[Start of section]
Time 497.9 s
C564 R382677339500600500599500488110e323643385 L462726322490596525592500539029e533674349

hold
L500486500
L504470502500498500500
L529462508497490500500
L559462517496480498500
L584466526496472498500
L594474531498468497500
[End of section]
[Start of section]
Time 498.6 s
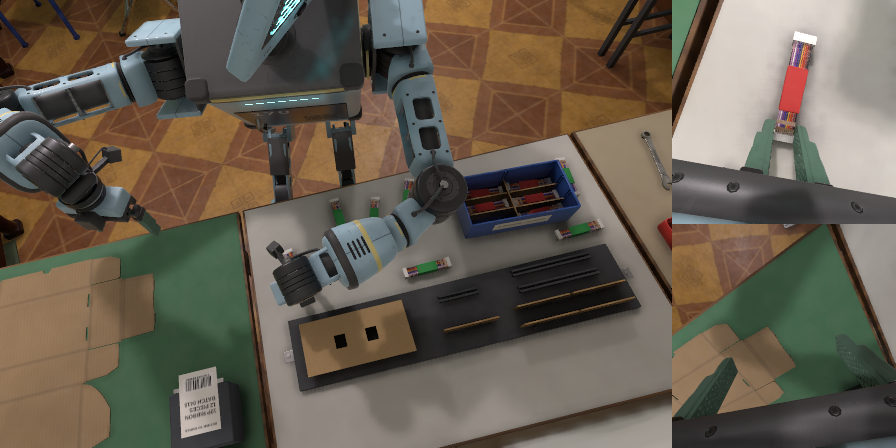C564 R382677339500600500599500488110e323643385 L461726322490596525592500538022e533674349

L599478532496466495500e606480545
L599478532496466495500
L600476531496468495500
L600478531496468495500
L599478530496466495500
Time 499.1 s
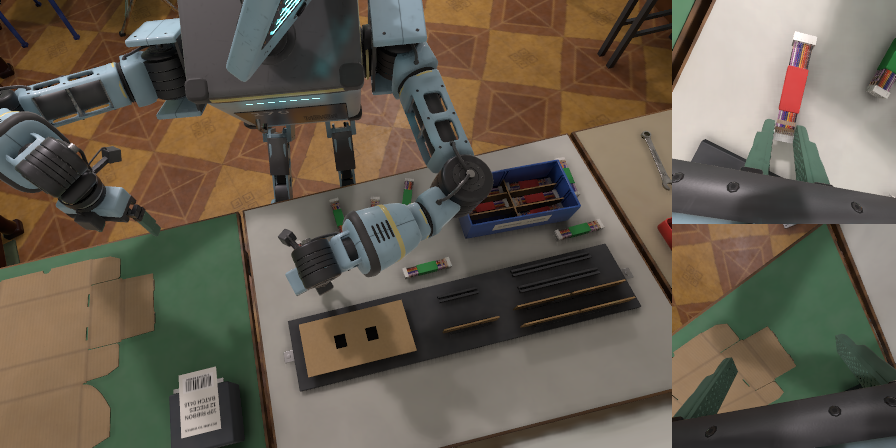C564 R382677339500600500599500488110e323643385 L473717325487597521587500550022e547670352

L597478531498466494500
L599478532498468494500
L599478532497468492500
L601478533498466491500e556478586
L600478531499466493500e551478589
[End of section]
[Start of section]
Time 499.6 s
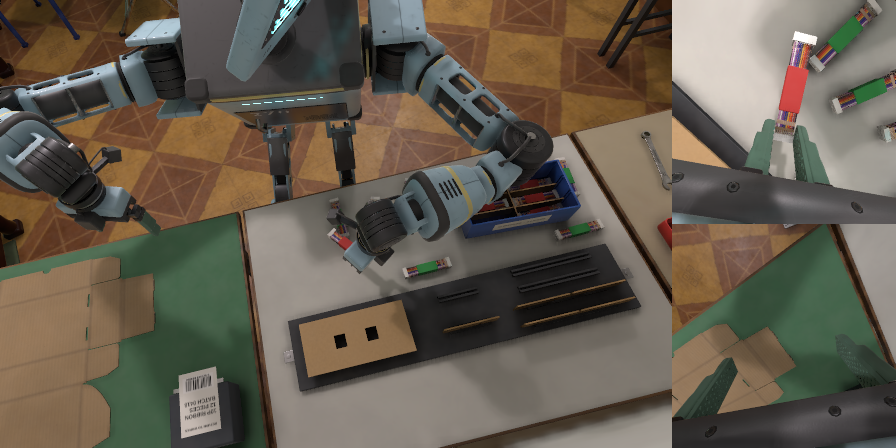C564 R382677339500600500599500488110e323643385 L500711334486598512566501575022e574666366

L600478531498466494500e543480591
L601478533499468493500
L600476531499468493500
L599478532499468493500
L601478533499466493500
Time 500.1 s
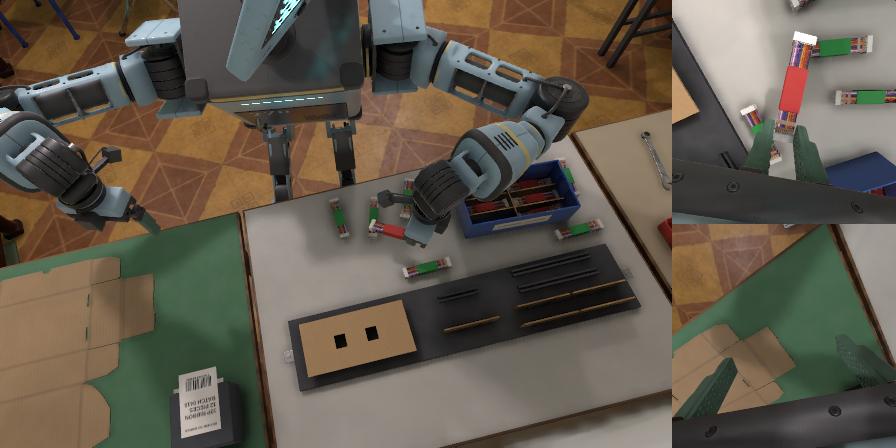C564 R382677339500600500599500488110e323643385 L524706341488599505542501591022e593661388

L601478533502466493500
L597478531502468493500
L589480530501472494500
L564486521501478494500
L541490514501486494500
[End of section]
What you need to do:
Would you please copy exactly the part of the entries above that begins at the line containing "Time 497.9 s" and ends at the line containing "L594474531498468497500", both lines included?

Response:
Time 497.9 s
C564 R382677339500600500599500488110e323643385 L462726322490596525592500539029e533674349

hold
L500486500
L504470502500498500500
L529462508497490500500
L559462517496480498500
L584466526496472498500
L594474531498468497500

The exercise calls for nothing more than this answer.